Focusing on what should be seen, felt, and given in each of our separate or collective places, Park’s works seek to become another object in their own right instead of mere mediums that represent something else. This domain of paintings which would simultaneously enable the works to serve as both the subjects and the objects may also be inclusive of the rational possibility of abandoning either status as the subject or object. In that moment, Park’s works obscures the boundary of communication which thus far had remained a domain of compromise, expanding into the domain of eradicated attempts and explosive possibilities. The multi-editing method that Park uses to open this new channel of empathy seeks to shed light solely on the value of truthfulness. Consequently, the multiple layers hidden beneath the airbrushed paint, the duality hidden behind monotony, the harmony between dissonance, the distance and direction between movement and fixation, revelation, hiding, and overlaying bring the non-artistic sensation of physics and engineering into the realm of art; at the same time, it posits a fundamental question at our long held perspective on the position of art.

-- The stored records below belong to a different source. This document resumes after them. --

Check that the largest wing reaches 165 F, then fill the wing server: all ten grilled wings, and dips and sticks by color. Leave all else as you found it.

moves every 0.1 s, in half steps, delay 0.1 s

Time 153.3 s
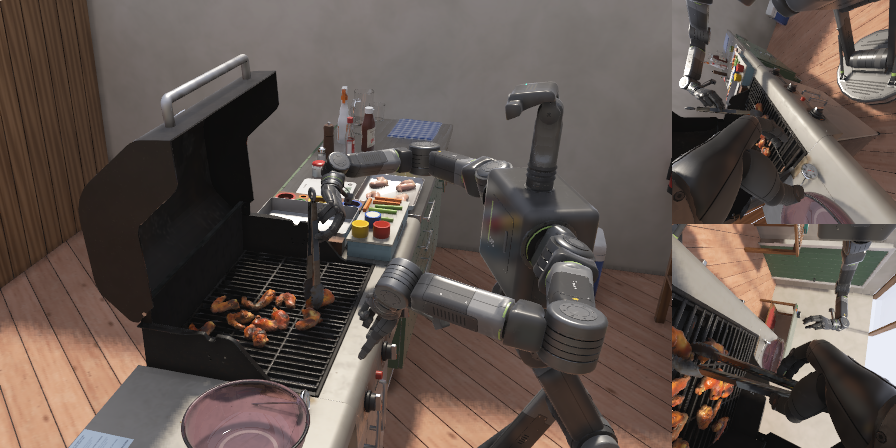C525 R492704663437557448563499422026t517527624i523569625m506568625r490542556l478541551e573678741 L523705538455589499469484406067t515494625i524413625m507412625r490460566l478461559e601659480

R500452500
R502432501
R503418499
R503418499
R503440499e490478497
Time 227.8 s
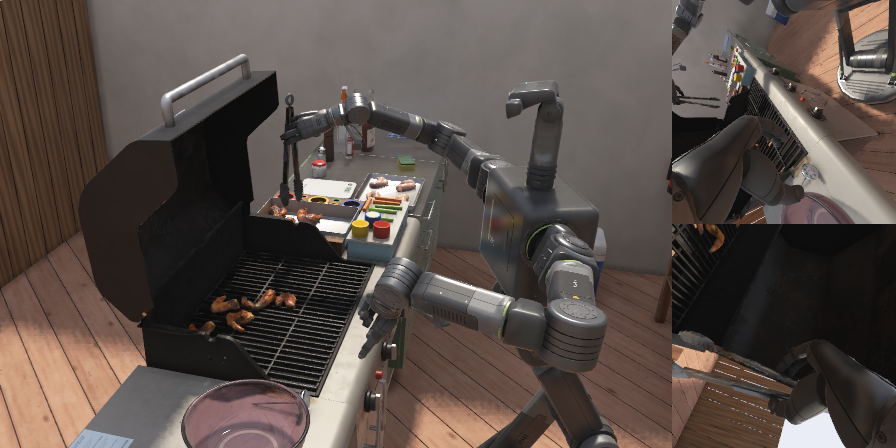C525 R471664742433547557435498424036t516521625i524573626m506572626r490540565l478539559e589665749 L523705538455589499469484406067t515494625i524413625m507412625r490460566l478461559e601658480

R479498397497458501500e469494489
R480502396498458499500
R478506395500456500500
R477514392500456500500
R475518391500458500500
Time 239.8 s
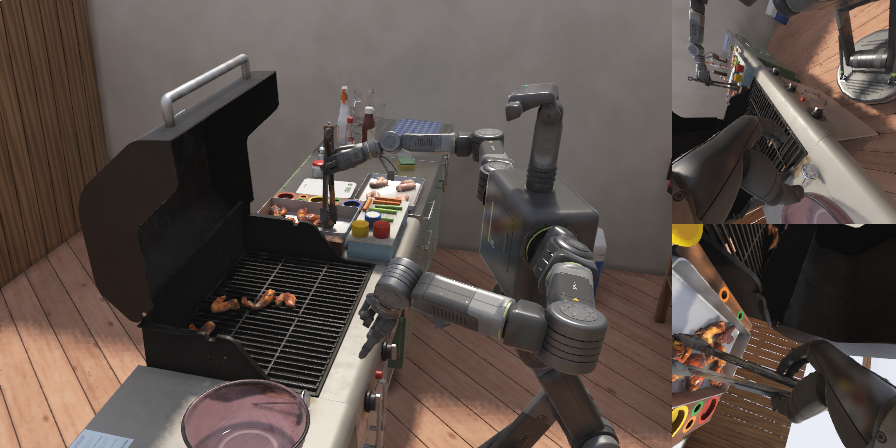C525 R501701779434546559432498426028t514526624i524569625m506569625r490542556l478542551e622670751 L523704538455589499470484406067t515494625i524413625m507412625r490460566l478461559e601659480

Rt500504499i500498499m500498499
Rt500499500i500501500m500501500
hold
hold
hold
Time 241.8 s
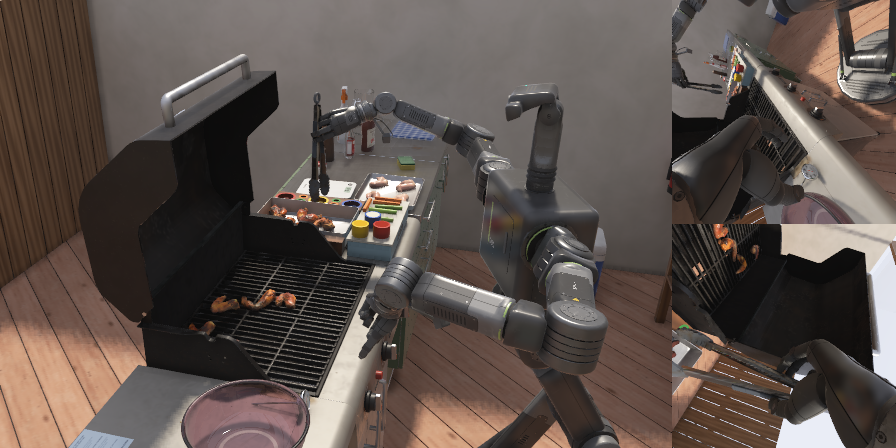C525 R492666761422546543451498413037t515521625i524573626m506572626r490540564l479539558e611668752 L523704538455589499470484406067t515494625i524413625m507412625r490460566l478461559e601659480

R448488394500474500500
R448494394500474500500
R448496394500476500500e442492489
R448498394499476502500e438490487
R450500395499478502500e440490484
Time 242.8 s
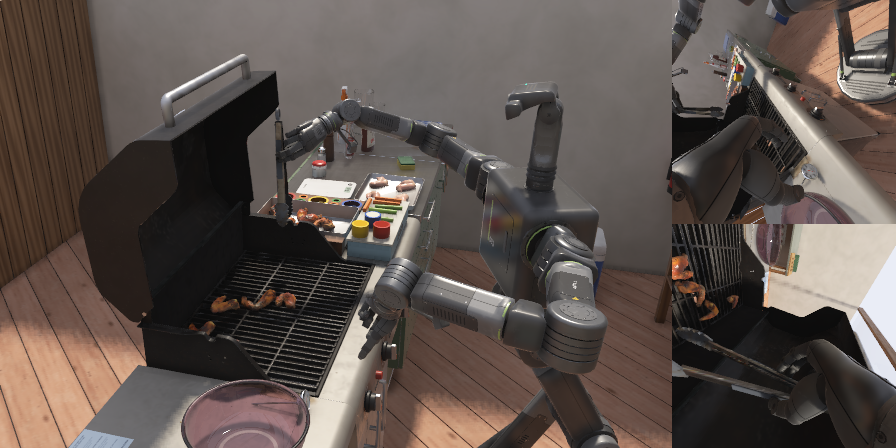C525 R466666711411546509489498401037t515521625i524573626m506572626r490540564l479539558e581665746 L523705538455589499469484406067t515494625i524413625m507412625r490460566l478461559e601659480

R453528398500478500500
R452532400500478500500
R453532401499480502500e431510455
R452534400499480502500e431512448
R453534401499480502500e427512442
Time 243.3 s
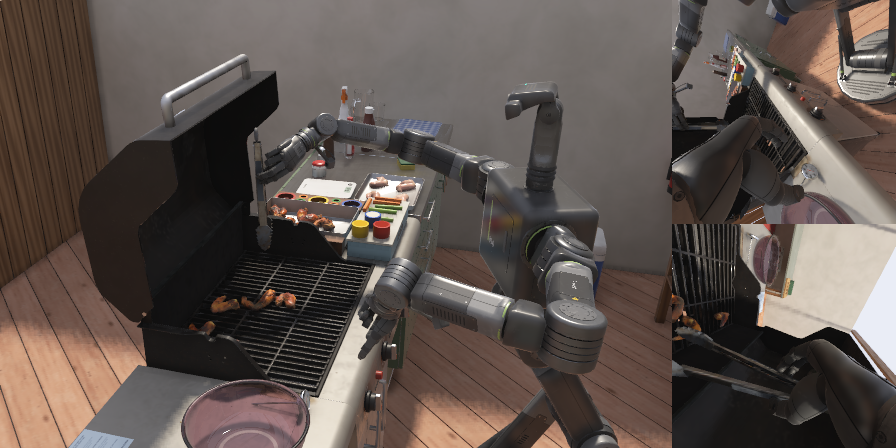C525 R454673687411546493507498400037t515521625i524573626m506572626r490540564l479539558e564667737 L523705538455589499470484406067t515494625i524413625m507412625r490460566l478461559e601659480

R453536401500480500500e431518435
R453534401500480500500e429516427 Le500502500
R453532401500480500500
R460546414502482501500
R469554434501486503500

As can be seen, Park’s works challenge us to reexamine the intersection between paintings and exhibitions by directing our eyes first to the non-paintings (conventionally speaking) and non-exhibitions (of conventional paintings). Moreover, this enables us to view non-art as art and vice versa. Such expansion of the domain of art present in Park’s works probably attributed to my association of his exhibition with alchemy. Dissolving sugar with water would make little difference in the resulting solution, but its taste will be very different. Likewise, introducing air as the solvent to dissolve a solute may keep its physical properties by change the product of the appreciation it emits. Likewise, Park’s metaphysical practice of his art refines the value of a new gold. There, only the determination to transcend beyond the ambiguous and arbitrary appreciation will encounter true mutual understanding. And that is what Park will ultimately reach with clarity. The spacetime wherein we will first encounter the sediments of the things between us has always been here and now.